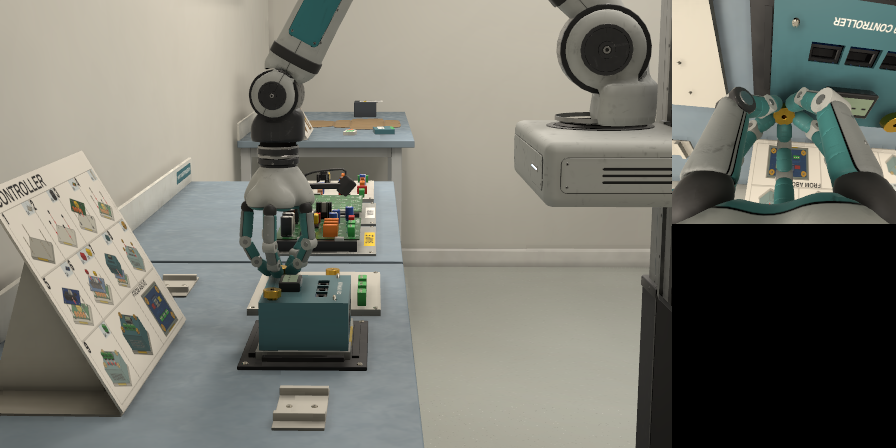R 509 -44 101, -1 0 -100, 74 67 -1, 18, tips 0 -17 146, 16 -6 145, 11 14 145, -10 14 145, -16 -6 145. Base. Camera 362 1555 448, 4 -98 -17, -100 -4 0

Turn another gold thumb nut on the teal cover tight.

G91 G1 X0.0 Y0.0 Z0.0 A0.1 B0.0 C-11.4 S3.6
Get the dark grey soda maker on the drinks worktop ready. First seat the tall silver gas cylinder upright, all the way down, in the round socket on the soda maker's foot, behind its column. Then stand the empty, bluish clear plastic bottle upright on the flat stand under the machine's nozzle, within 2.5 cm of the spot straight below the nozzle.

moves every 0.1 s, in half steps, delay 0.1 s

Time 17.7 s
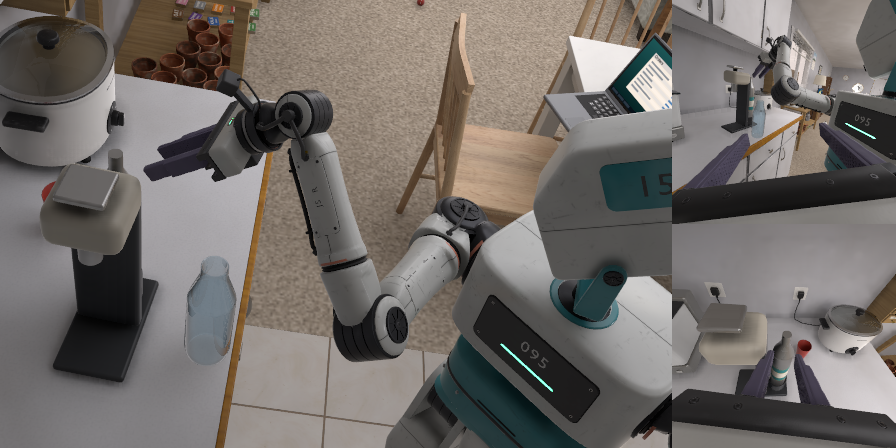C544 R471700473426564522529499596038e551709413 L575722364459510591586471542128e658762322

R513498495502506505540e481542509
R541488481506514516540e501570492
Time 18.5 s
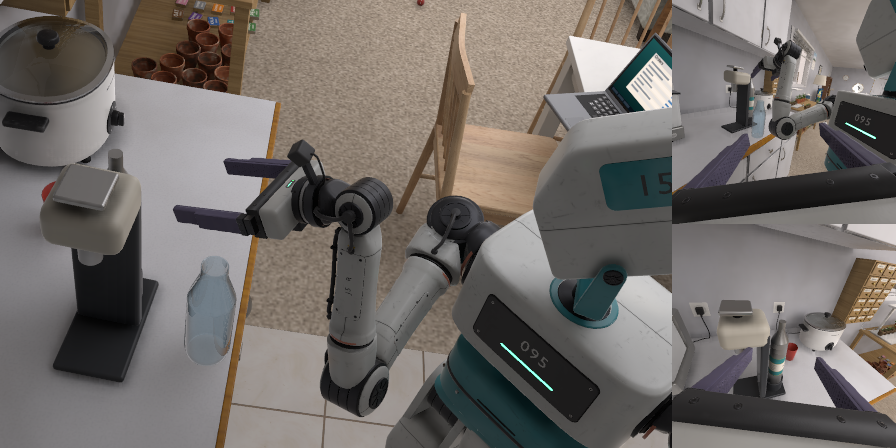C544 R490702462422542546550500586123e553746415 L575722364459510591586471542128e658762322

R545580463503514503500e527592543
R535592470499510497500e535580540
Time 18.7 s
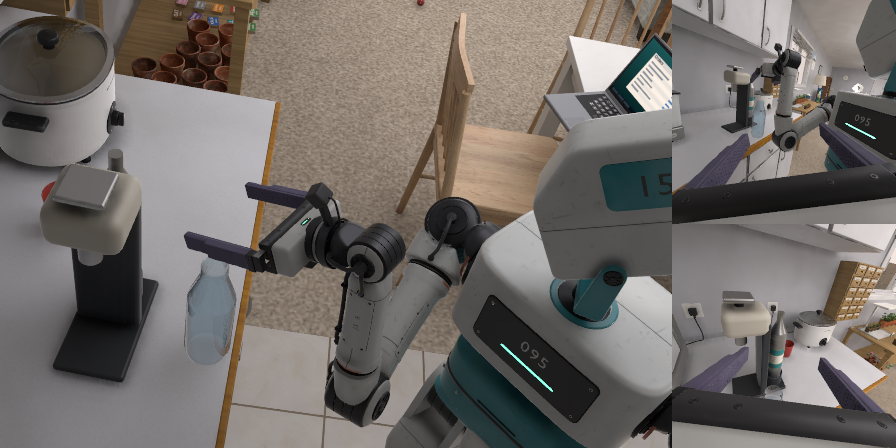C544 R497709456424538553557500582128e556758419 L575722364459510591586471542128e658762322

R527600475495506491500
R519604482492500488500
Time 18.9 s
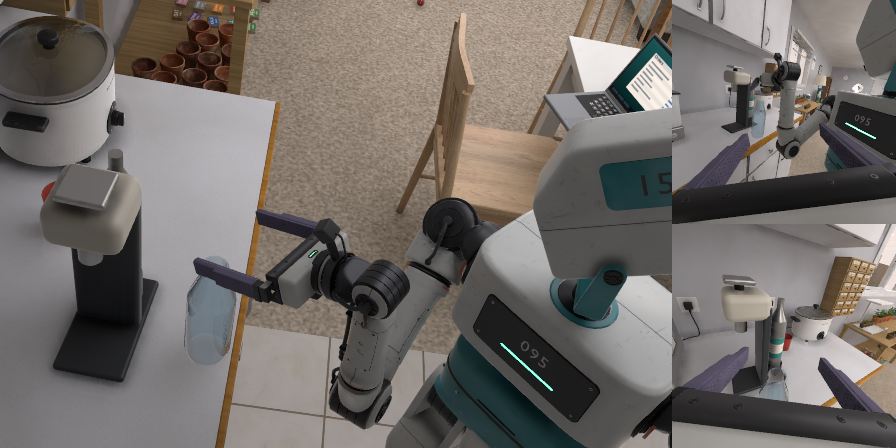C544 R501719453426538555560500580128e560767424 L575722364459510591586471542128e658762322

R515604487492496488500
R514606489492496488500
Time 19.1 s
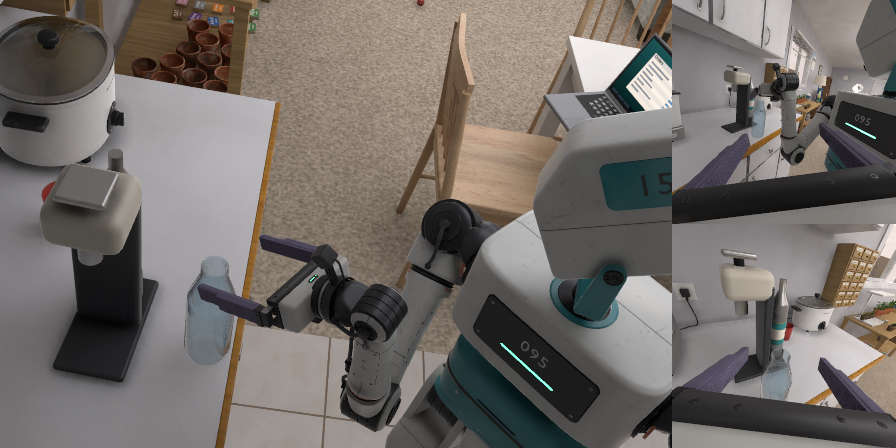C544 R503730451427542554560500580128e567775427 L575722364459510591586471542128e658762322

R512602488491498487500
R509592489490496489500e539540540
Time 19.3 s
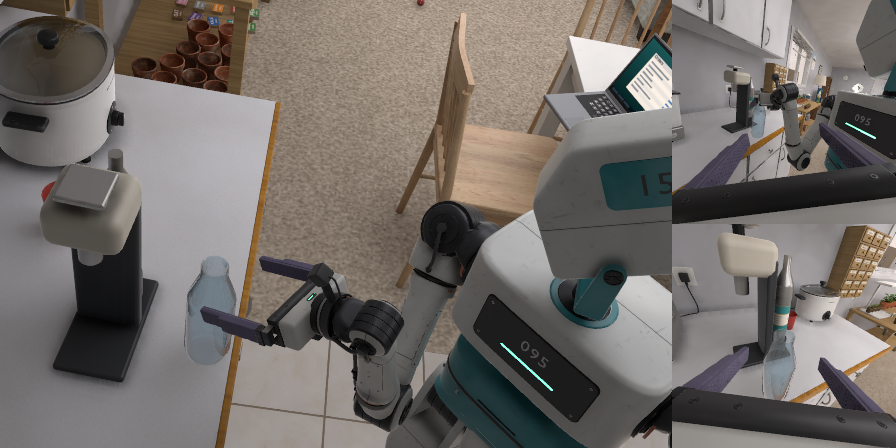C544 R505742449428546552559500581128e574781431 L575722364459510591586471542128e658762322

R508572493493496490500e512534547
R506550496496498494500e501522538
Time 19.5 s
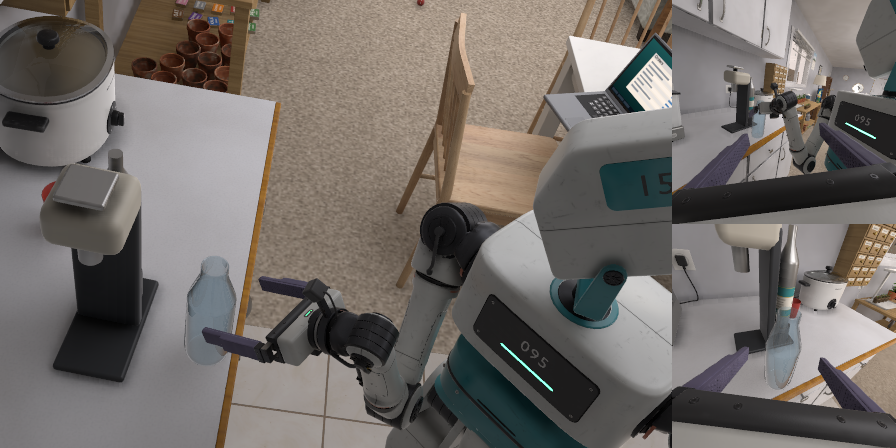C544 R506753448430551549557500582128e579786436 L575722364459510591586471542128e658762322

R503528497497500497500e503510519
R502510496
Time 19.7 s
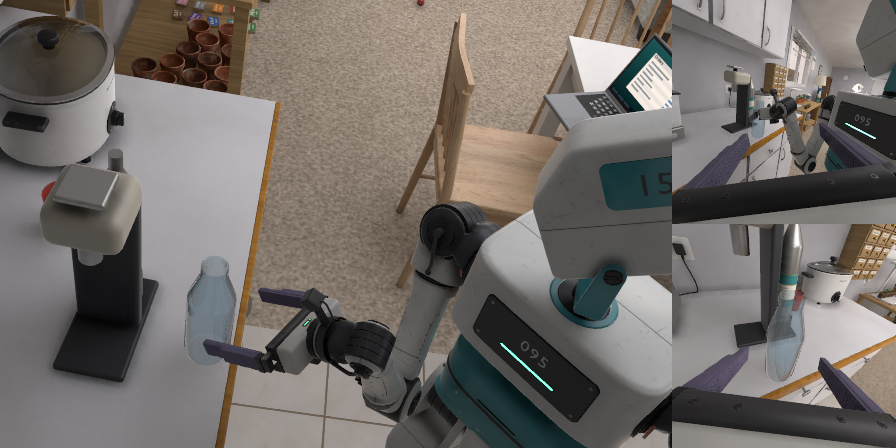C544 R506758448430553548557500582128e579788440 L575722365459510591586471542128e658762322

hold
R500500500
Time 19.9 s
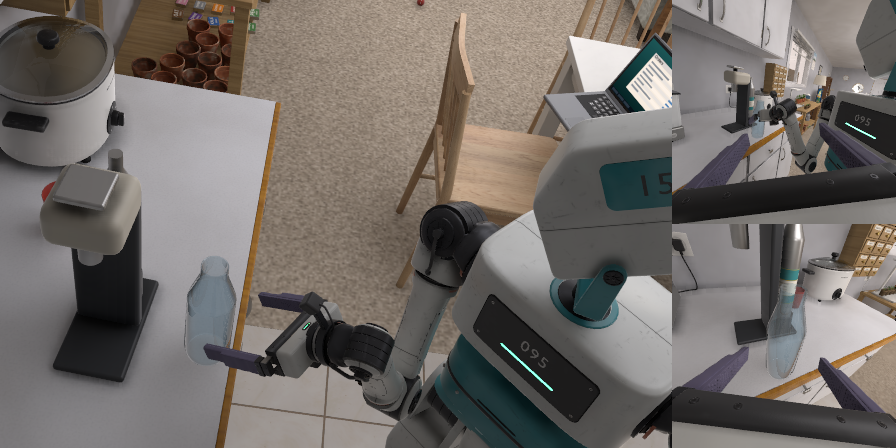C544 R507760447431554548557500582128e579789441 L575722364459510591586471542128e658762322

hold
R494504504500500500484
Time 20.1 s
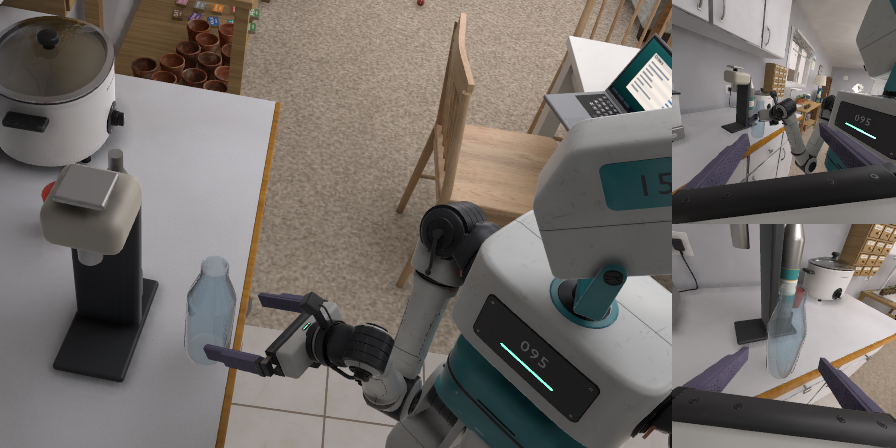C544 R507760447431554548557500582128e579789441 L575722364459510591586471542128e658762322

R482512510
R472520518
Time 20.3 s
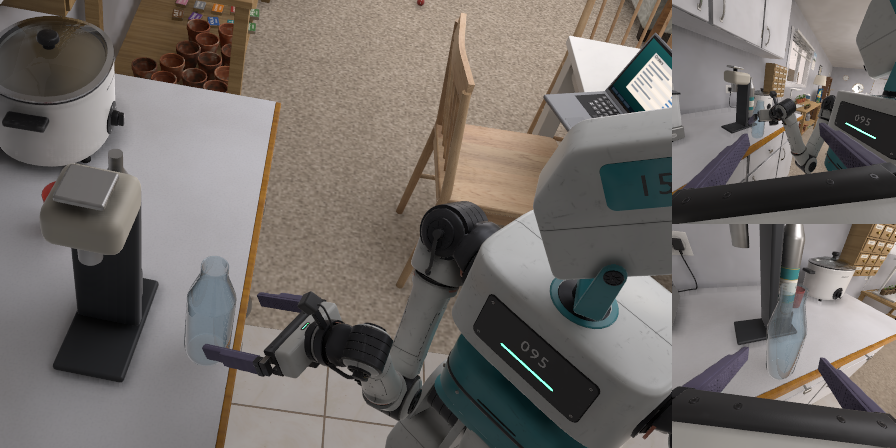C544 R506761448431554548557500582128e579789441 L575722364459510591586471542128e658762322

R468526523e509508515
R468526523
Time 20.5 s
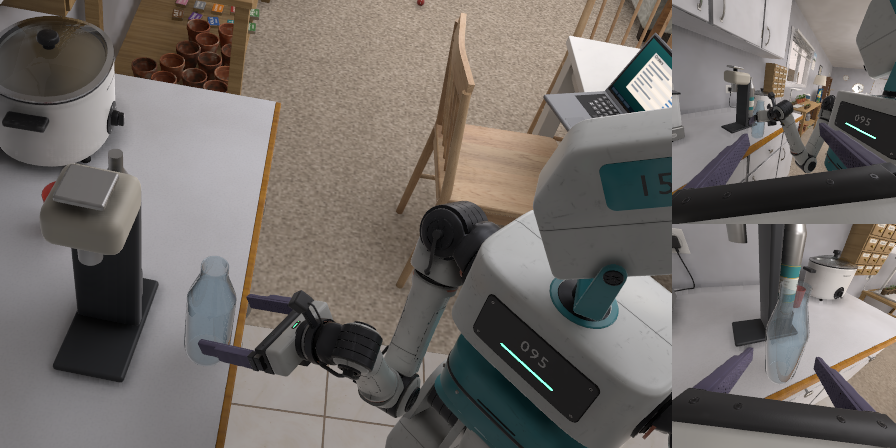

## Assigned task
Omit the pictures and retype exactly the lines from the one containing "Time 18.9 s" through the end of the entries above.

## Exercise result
Time 18.9 s
C544 R501719453426538555560500580128e560767424 L575722364459510591586471542128e658762322

R515604487492496488500
R514606489492496488500
Time 19.1 s
C544 R503730451427542554560500580128e567775427 L575722364459510591586471542128e658762322

R512602488491498487500
R509592489490496489500e539540540
Time 19.3 s
C544 R505742449428546552559500581128e574781431 L575722364459510591586471542128e658762322

R508572493493496490500e512534547
R506550496496498494500e501522538
Time 19.5 s
C544 R506753448430551549557500582128e579786436 L575722364459510591586471542128e658762322

R503528497497500497500e503510519
R502510496
Time 19.7 s
C544 R506758448430553548557500582128e579788440 L575722365459510591586471542128e658762322

hold
R500500500
Time 19.9 s
C544 R507760447431554548557500582128e579789441 L575722364459510591586471542128e658762322

hold
R494504504500500500484
Time 20.1 s
C544 R507760447431554548557500582128e579789441 L575722364459510591586471542128e658762322

R482512510
R472520518
Time 20.3 s
C544 R506761448431554548557500582128e579789441 L575722364459510591586471542128e658762322

R468526523e509508515
R468526523
Time 20.5 s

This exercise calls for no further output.